On 12 Apr 2005, at 18:26, Valeri Astanoff wrote:

> Dear group,
>
> Could anyone prove or disprove this equality, at least for z being real
> :
>
> Sum[Exp[-((z - k)^2/2)], {k, -Infinity, Infinity}] ==
>  Sqrt[2*Pi] + Cos[2*Pi*z]*(EllipticTheta[3, 0, 1/Sqrt[E]] - Sqrt[2*Pi])
>
> ?
>
>
> Valeri
>
>
>

Here is a sketch of an attempted proof. It is only a sketch (I do not 
have much free time to spend on this) and I have not checked all the 
details but I am pretty sure it can be made rigorous..

First, suppose that z is not just real but an integer. In this case 
Mathematica gives:


FullSimplify[Sum[Exp[-((z - k)^2/2)], {k, -Infinity, Infinity}] ==
    Sqrt[2*Pi] + Cos[2*Pi*z]*(EllipticTheta[3, 0, 1/Sqrt[E]] - 
Sqrt[2*Pi]), z $B":(B Integers]


Sum[E^((-(1/2))*(z - k)^2), {k, -Infinity, Infinity}] == 
EllipticTheta[3, 0, 1/Sqrt[E]]

Now, this has to be true, because since z is an integer the sum 
Sum[E^((-(1/2))*(z - k)^2), {k, -Infinity, Infinity}]  is the same as 
the sum
Sum[E^((-(1/2))*s^2), {s, -Infinity, Infinity}] and for this 
Mathematica gives


Sum[E^((-(1/2))*s^2), {s, -Infinity, Infinity}]

EllipticTheta[3, 0, 1/Sqrt[E]]

So the identity is true for integer z.

Now consider the function

f[z_] := Sum[E^((-(1/2))*(z - k)^2),
     {k, -Infinity, Infinity}] - Cos[2*Pi*z]*
     (EllipticTheta[3, 0, 1/Sqrt[E]] - Sqrt[2*Pi])

We would like to prove that it is equal to Sqrt[2 Pi] for every z. We 
know the function is equal to 2Pi for every integer z. (In fact it is 
easy to show that it is an even periodic function with period 1).
We can also show that it's derivative at every integer 0 is zero.
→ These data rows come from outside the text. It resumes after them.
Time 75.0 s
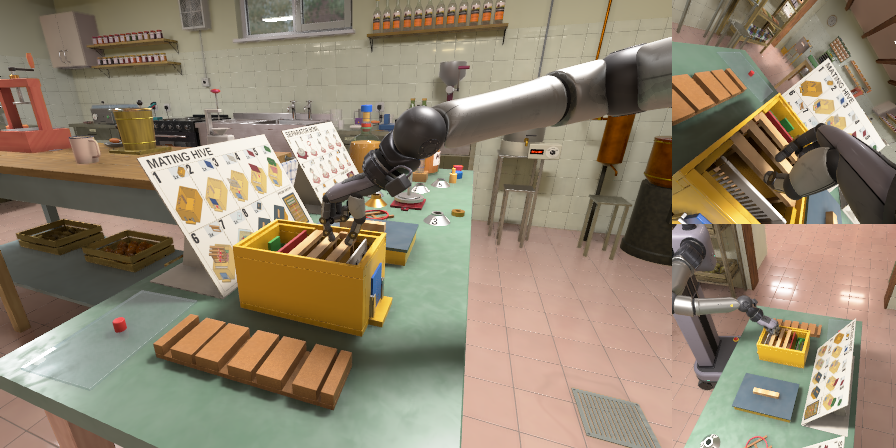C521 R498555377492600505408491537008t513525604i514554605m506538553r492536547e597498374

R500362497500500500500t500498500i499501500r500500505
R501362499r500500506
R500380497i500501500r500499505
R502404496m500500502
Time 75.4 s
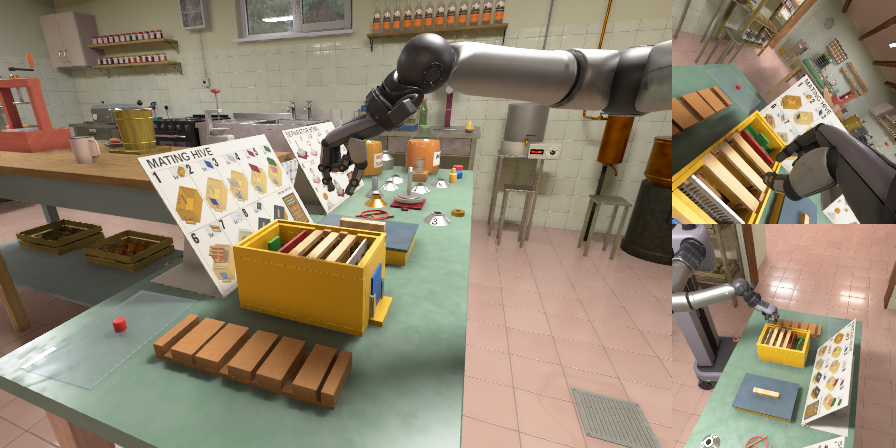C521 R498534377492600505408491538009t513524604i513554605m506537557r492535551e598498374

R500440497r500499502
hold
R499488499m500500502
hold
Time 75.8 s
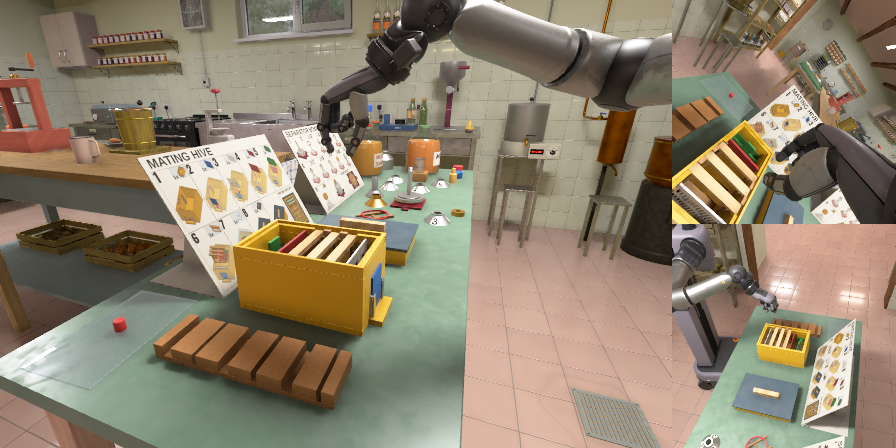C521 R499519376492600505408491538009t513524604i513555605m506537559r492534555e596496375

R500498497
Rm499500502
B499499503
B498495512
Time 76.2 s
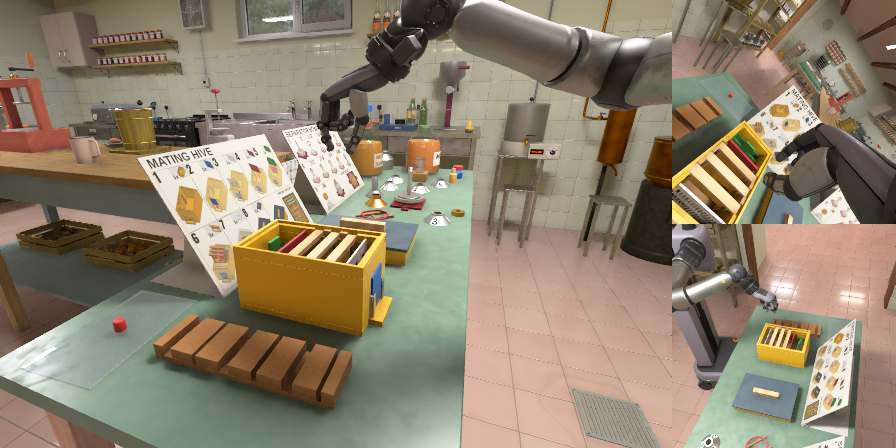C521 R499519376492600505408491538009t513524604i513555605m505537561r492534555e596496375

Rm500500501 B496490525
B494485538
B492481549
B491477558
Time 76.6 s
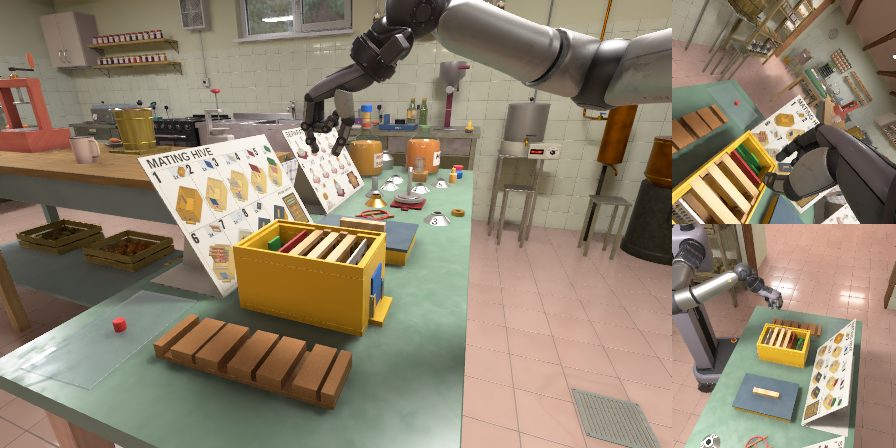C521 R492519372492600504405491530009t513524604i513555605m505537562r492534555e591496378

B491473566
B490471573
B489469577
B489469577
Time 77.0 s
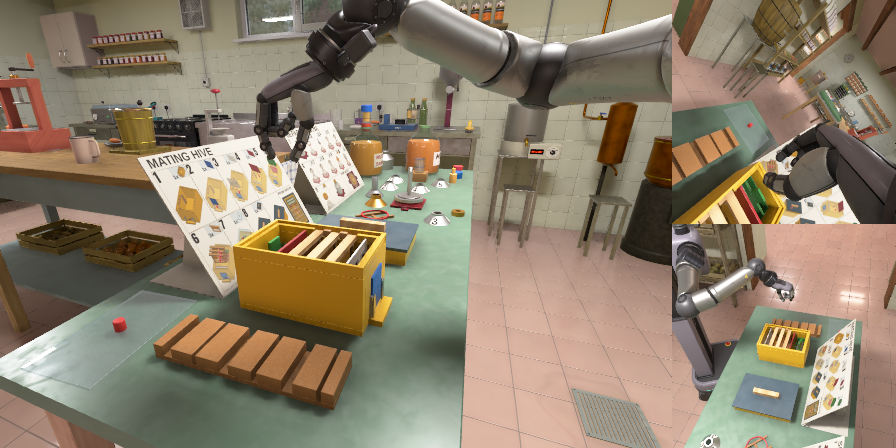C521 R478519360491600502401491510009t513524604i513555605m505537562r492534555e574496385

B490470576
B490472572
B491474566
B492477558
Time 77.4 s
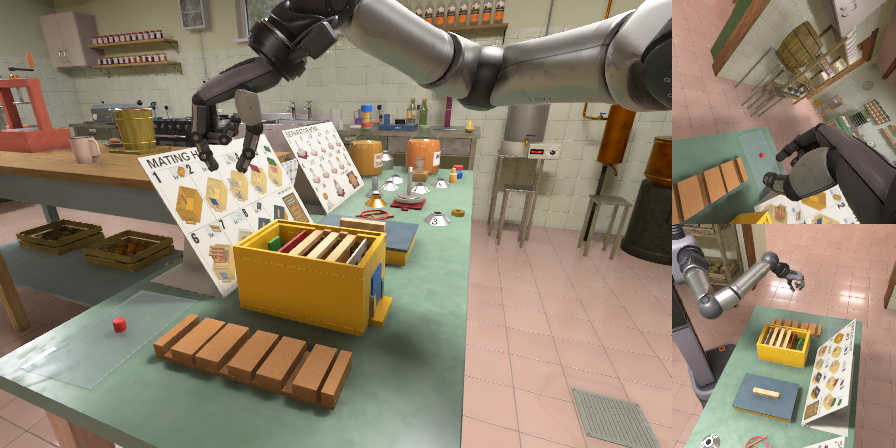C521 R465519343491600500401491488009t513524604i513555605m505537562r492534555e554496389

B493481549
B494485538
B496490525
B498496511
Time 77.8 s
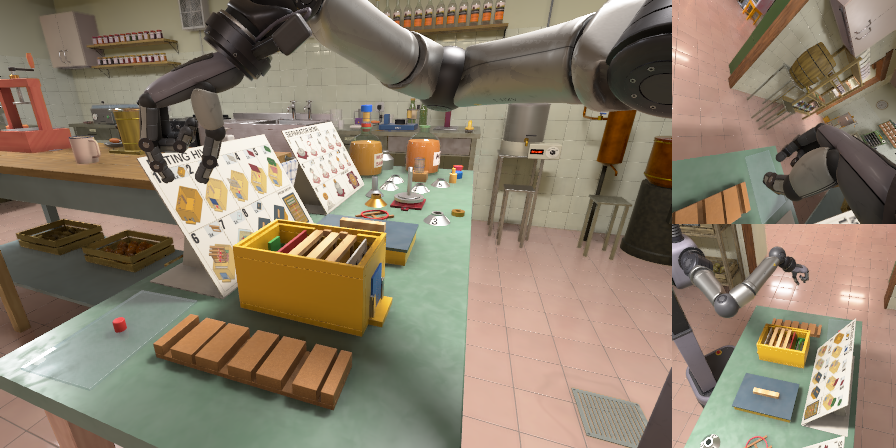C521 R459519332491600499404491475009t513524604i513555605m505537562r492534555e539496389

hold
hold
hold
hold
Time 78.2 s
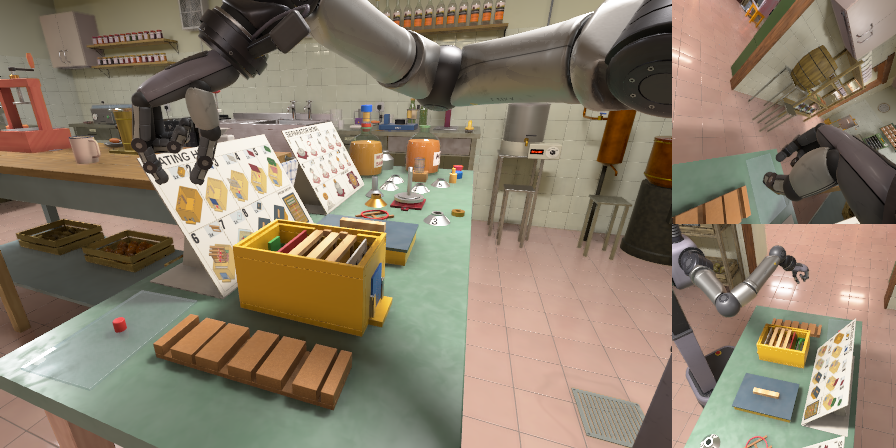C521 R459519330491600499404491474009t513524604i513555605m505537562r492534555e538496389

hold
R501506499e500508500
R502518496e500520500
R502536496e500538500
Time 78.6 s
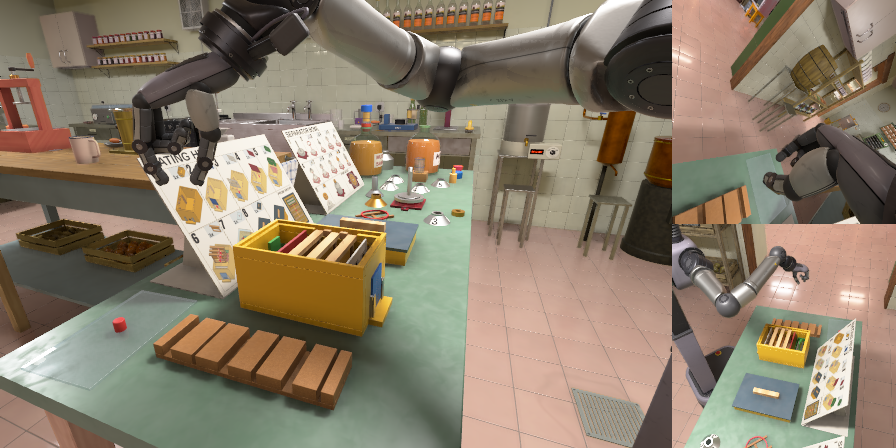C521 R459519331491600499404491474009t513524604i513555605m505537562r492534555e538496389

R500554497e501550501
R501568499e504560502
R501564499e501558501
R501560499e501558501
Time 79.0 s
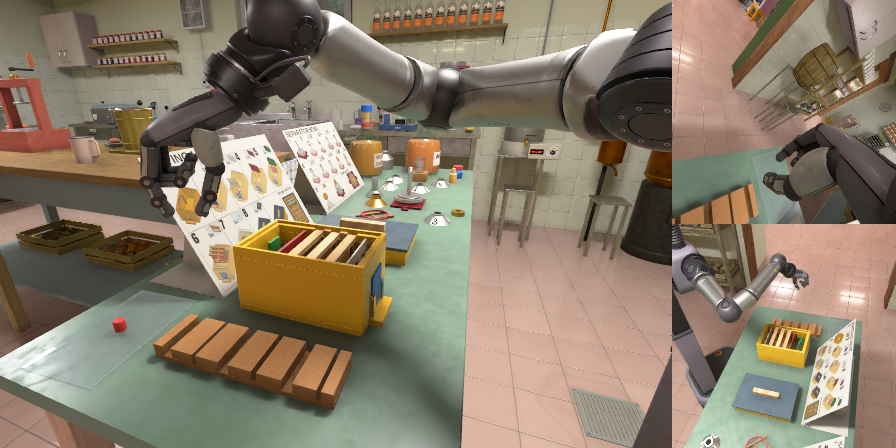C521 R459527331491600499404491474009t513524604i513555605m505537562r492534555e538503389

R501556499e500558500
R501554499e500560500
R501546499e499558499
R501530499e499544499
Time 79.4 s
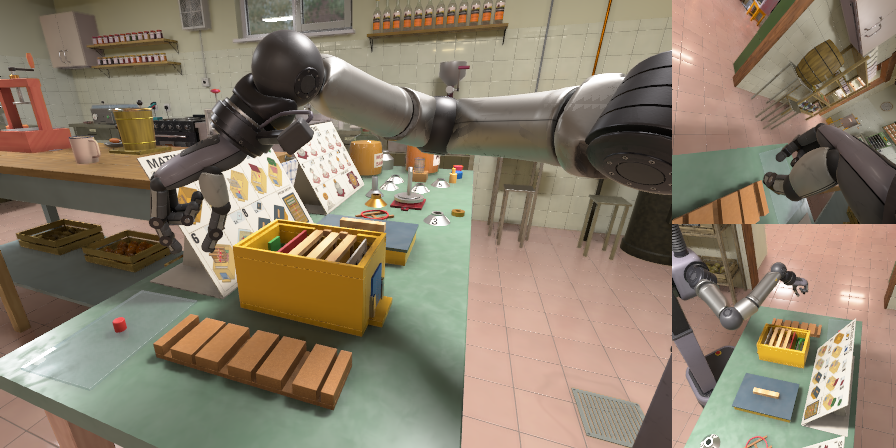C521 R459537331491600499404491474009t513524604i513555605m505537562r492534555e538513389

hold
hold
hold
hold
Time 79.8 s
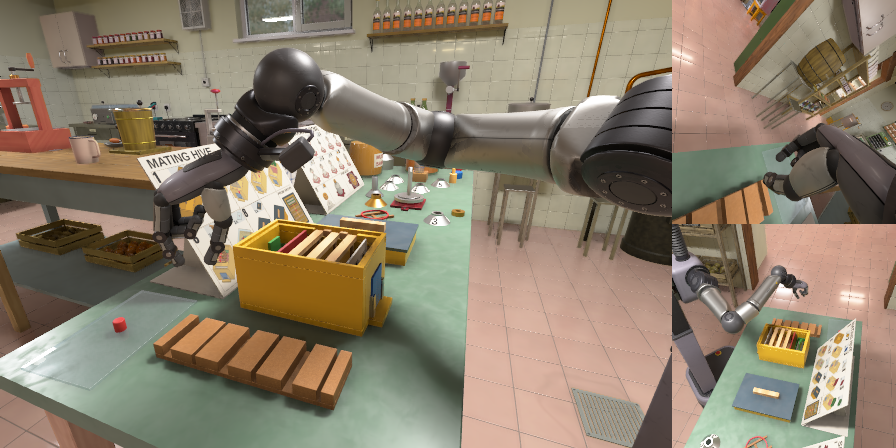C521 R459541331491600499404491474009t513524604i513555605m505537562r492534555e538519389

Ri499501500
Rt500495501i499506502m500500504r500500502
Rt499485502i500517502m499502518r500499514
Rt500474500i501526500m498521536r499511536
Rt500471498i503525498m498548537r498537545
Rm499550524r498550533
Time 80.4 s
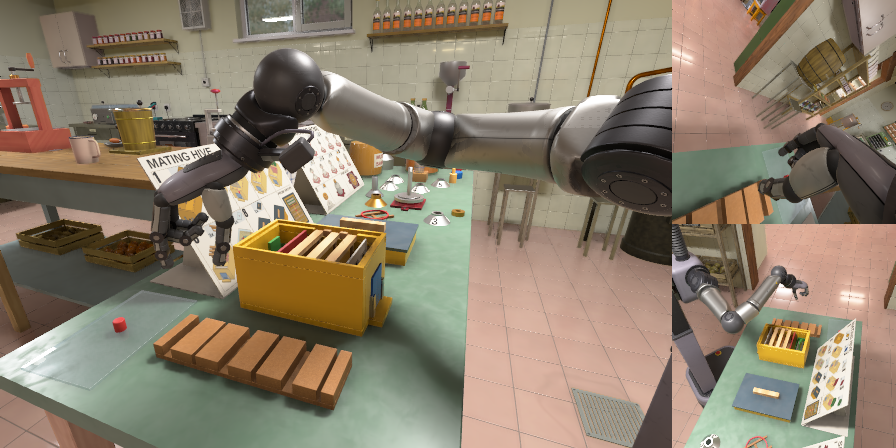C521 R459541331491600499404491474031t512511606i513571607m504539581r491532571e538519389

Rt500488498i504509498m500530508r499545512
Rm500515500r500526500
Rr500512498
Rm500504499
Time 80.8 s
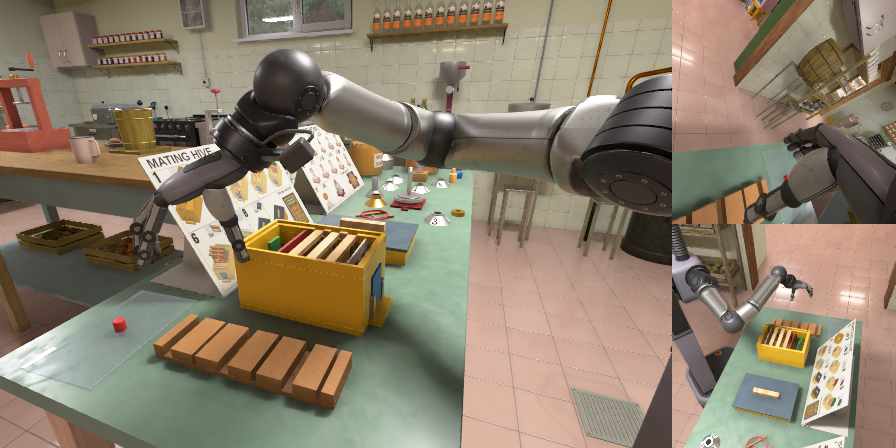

For 
example, we have


D[f[z], z]


2*Pi*(-Sqrt[2*Pi] + EllipticTheta[3, 0, 1/Sqrt[E]])*
    Sin[2*Pi*z] + Sum[(k - z)/E^((1/2)*(z - k)^2),
    {k, -Infinity, Infinity}]

If z is an integer Sin[2*Pi*z] is certianly 0. Also Sum[(k - 
z)/E^((1/2)*(z - k)^2),{k, -Infinity, Infinity}] is also obviously 0.


In fact Mathematica gives:


FullSimplify[D[f[z], z], z $B":(B Integers]


Sum[(k - z)/E^((1/2)*(z - k)^2), {k, -Infinity, Infinity}]

which clearly is 0 if z is an integer.

  For the second derivative we get:

D[f[z], {z, 2}]

4*Pi^2*(-Sqrt[2*Pi] + EllipticTheta[3, 0, 1/Sqrt[E]])*
    Cos[2*Pi*z] + Sum[(k - z)^2/E^((1/2)*(z - k)^2) -
     E^((-(1/2))*(z - k)^2), {k, -Infinity, Infinity}]

which again can be shown to be 0 for integer z by the above methods.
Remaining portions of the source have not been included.